Keeping a journal isn't so much about recording one's life as it is a weaving of illusion. On this site, we keep our Adventure Journal, where we record a once-a-week entry. It's obvious when you write so seldom that most of one's experiences will go unremembered, but even if one journals every day – nay, every hour! – the picture we paint isn't as clear as we'd like to hope.

                    Just a flower, or something more?
As writers, especially if we're writing non-fiction, our aim is to translate our experiences, via words and photos, as purely as we can to our readers. Yet even one tiny experience – sipping from a glass of water, say – is impossible to truly translate. At best, if we write that we took a sip, a reader might form a brief and dry mental image before he or she moves on to the next words.

During our adventures this week, which included rehearsals at New Glarus for the 2012 movie, long talks as we consider selling our horse Valkyrie to a loving home, a visit to my brother and his wife, and many other experiences, we read an online article about a man at Microsoft who is trying to record his entire life by photo-journaling almost everything. Apparently there is some new gadget that we can wear around our necks that takes photos of our 'life' on a constant basis. This might be the new technological trend – making our lives open and recorded so that we're all sharing every one of our memories and experiences. An online journal like the one we have here, which is open to anyone's eyes anywhere in the world, surely points toward the trend.
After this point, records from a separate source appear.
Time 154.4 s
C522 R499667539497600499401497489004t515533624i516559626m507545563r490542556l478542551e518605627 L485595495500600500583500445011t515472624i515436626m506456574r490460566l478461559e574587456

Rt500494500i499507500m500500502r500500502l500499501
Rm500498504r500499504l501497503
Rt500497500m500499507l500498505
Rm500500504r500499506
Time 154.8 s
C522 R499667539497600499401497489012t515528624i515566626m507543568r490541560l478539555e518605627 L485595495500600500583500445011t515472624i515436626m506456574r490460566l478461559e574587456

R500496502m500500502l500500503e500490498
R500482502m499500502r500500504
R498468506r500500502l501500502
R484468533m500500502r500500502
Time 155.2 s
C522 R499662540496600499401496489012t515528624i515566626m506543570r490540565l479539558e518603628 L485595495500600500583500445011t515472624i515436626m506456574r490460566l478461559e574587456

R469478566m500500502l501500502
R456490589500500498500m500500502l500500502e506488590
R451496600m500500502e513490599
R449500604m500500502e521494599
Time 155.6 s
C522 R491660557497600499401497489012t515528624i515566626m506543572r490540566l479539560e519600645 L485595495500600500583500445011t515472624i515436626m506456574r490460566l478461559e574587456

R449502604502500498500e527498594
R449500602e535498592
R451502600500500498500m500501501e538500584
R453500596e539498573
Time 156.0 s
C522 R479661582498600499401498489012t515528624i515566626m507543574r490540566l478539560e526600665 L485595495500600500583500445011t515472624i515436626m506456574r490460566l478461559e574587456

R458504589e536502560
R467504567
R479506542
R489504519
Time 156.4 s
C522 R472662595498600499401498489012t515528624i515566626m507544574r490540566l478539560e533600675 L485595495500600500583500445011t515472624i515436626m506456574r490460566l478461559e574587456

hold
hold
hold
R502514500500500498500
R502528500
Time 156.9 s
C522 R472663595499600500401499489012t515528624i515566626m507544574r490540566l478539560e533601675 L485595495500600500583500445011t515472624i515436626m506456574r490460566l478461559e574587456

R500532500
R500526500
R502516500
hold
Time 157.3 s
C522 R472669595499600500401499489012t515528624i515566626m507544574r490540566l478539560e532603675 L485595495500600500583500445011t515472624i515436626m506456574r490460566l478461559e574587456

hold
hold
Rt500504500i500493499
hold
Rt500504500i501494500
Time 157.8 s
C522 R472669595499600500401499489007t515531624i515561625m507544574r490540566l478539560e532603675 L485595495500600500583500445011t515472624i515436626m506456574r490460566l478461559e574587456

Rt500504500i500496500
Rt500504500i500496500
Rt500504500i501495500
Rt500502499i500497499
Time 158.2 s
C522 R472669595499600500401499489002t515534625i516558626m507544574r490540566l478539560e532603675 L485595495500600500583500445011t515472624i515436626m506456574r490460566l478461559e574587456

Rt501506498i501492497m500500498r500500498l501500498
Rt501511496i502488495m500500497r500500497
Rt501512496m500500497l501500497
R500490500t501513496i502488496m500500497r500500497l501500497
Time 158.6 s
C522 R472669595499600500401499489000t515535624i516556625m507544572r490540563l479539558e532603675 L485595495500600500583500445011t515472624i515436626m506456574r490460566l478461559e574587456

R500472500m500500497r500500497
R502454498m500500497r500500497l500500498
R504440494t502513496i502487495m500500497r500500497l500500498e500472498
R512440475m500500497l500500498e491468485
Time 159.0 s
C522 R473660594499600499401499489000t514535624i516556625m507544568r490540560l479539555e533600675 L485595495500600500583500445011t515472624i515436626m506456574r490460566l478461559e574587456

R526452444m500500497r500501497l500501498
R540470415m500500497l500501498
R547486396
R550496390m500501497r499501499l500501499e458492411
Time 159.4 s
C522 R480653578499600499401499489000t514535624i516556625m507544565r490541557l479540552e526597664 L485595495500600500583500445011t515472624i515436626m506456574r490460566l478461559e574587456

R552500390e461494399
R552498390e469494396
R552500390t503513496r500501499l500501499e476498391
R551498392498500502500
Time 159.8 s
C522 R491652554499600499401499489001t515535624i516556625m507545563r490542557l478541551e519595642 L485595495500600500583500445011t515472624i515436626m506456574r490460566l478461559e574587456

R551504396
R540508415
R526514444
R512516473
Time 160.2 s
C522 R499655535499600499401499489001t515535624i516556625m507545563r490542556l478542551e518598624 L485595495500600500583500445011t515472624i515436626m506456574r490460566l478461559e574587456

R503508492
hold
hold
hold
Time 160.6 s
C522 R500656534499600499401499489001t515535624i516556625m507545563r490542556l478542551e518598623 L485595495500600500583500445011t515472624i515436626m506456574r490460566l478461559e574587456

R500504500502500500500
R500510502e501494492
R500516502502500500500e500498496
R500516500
Yet just as a written journal fails to record our lives but instead weaves illusion, so will any story that we tell (by whatever means) fail to truly translate the experiences of our lives. We all react differently to stimuli, and one person's delicious dinner of veal is a horror fest for the vegetarian who could never eat such a thing. The 'fact' of the matter is just a plate with a meal on it, but what that 'fact' means or translates into is quite different from person to person. As our communications become more and more basic and simple, delivered via Twitter or text messages, we stand to forget that half of communication lies in the receiver.

We like to imagine that the old Japanese poets knew this fact, and wrote their poems not so much to translate an experience as to invoke an emotion – a tangible feeling of a place or situation – in the reader.

                                                               The butterfly
                                                                   Resting upon the temple bell,
                                                                       Asleep.
                                   
                                                      --Buson--

Perhaps even here the 'translation' fails, but only if failure equals an inability to re-create a situation that is now past. Mayhaps words and journals aren't meant to translate experience at all, but instead to act as a polite bow and a reaching out of hands as writer and reader invite each other to dance.